Friday, April 07, 2006

Intellectual Property

An email from today:

Hi-
I'm a Boston Public School teacher. I use your textbook to teach seniors Intro. to Econ. They love it. Thanks for your lucid writing!

My students have asked me what you think about music file-sharing, Napster etc. What should I tell them about your thoughts and those of economists in general? (I know a lot of ink has been spilled on this topic already, but I've never seen/read what you think.)

I am far from an expert on this topic, but here is how I (and many other economists) think about it.

The basic issue is one of intellectual property. From a purely static perspective, the marginal cost of one more person listening to a song is zero. As a result, it would be optimal for people to be able to share songs. The price would be driven to zero, resulting in the efficient allocation. However, from a dynamic perspective, we have to realize that if the price were zero, the artist may well not pay the fixed cost of producing the song. That is, the song might not have been written in the first place.

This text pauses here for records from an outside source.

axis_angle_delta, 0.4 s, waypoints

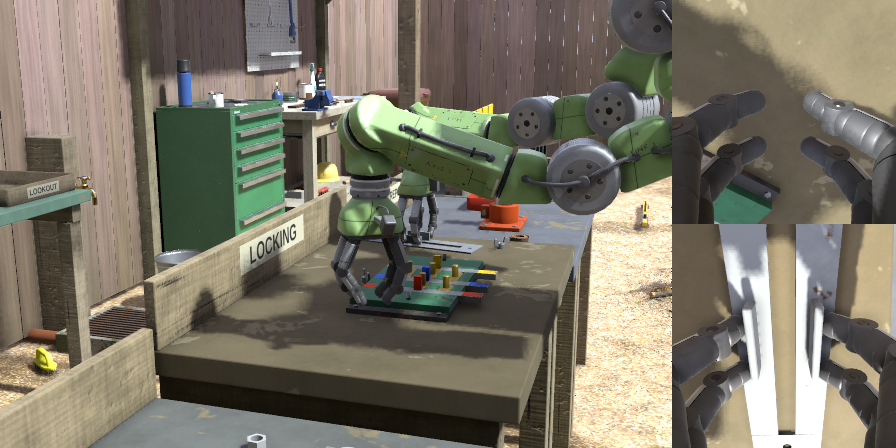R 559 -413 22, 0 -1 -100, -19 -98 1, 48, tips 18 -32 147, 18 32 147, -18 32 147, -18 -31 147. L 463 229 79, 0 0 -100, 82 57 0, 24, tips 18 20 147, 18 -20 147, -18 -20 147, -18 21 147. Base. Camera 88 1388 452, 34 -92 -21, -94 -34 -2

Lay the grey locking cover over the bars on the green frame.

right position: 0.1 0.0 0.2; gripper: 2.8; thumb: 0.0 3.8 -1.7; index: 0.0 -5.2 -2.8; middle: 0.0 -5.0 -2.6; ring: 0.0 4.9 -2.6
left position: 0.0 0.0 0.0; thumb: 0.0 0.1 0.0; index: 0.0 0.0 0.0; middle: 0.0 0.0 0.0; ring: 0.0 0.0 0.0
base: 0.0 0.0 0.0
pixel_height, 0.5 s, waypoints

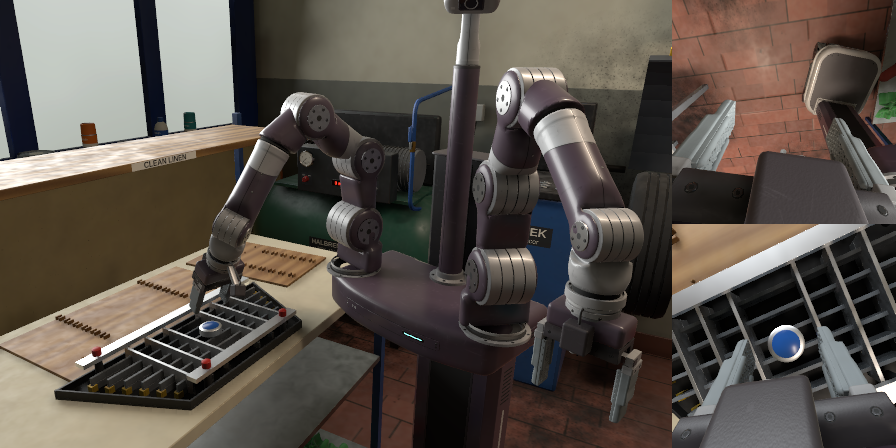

In a sense, the situation is one of natural monopoly. Because there is a fixed cost and zero marginal cost, average cost is declining over the whole range of output (which here is the number of listeners). Marginal cost pricing would put the firm (artist) out of business. Instead, we live with the static inefficiency of monopoly pricing. This means not allowing people to share music. Protecting intellectual property in this way leads to more intellectual property being created over time. Artists, like other people, respond to incentives.

The same issue arises in many other contexts, such as patent protection for pharmaceutical drugs. Without patents, inexpensive generic drugs would be available immediately after a drug is discovered, but fewer discoveries would take place. That is why the government grants patent protection for a period of time. The hard question is the optimal length of patent protection.

I view intellectual property as a key driving force of economic growth and higher living standards. (So does Paul Romer, as you can see in this lucid article.) As a result, I am inclined to give strong protection to intellectual property. But I have to acknowledge that this solution is second-best, given the inefficiencies inherent in monopoly pricing.